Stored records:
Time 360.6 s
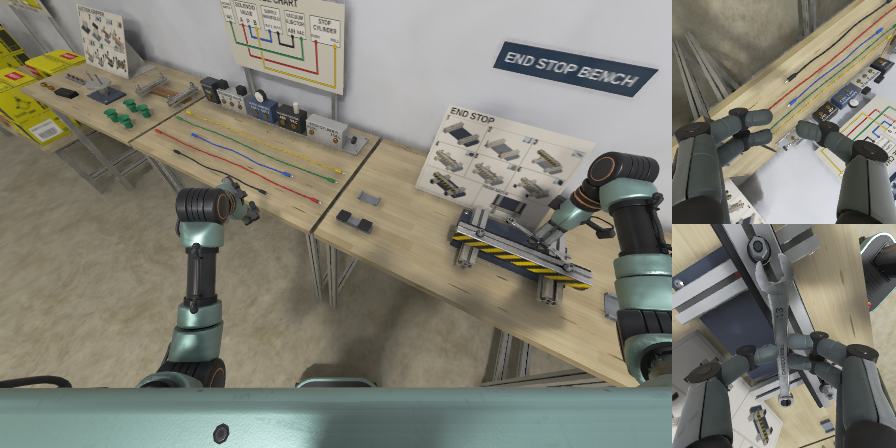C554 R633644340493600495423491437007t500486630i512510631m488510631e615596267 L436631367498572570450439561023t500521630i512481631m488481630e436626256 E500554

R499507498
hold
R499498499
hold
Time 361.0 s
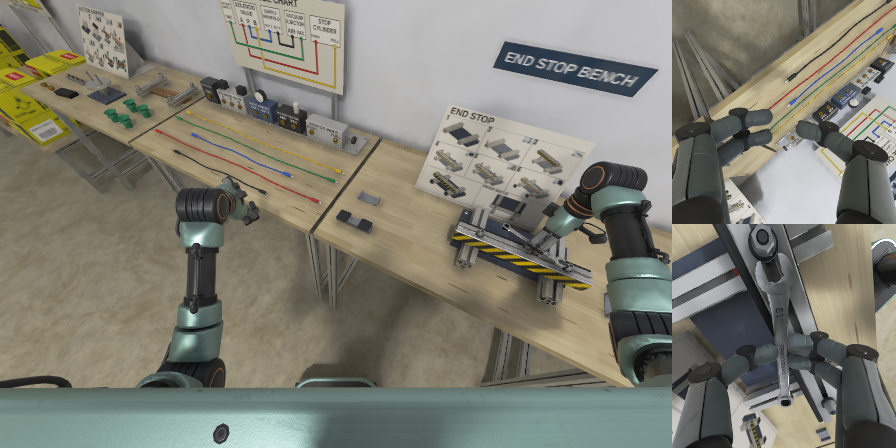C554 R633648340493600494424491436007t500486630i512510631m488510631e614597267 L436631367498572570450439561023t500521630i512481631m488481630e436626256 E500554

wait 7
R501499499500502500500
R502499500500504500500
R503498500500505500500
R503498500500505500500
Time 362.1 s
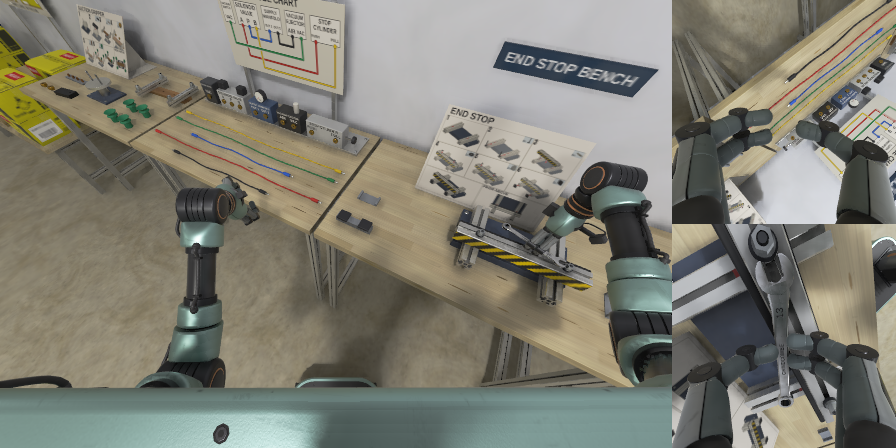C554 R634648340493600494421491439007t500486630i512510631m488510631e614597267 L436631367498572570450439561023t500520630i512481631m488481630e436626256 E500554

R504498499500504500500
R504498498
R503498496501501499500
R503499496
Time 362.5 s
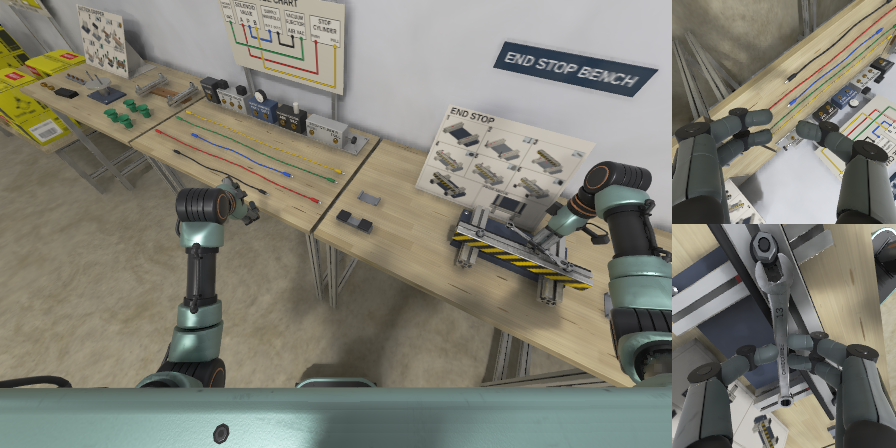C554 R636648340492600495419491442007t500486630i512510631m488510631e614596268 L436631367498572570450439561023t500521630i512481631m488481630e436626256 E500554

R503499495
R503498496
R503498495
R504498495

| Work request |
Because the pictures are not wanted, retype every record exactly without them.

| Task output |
Time 360.6 s
C554 R633644340493600495423491437007t500486630i512510631m488510631e615596267 L436631367498572570450439561023t500521630i512481631m488481630e436626256 E500554

R499507498
hold
R499498499
hold
Time 361.0 s
C554 R633648340493600494424491436007t500486630i512510631m488510631e614597267 L436631367498572570450439561023t500521630i512481631m488481630e436626256 E500554

wait 7
R501499499500502500500
R502499500500504500500
R503498500500505500500
R503498500500505500500
Time 362.1 s
C554 R634648340493600494421491439007t500486630i512510631m488510631e614597267 L436631367498572570450439561023t500520630i512481631m488481630e436626256 E500554

R504498499500504500500
R504498498
R503498496501501499500
R503499496
Time 362.5 s
C554 R636648340492600495419491442007t500486630i512510631m488510631e614596268 L436631367498572570450439561023t500521630i512481631m488481630e436626256 E500554

R503499495
R503498496
R503498495
R504498495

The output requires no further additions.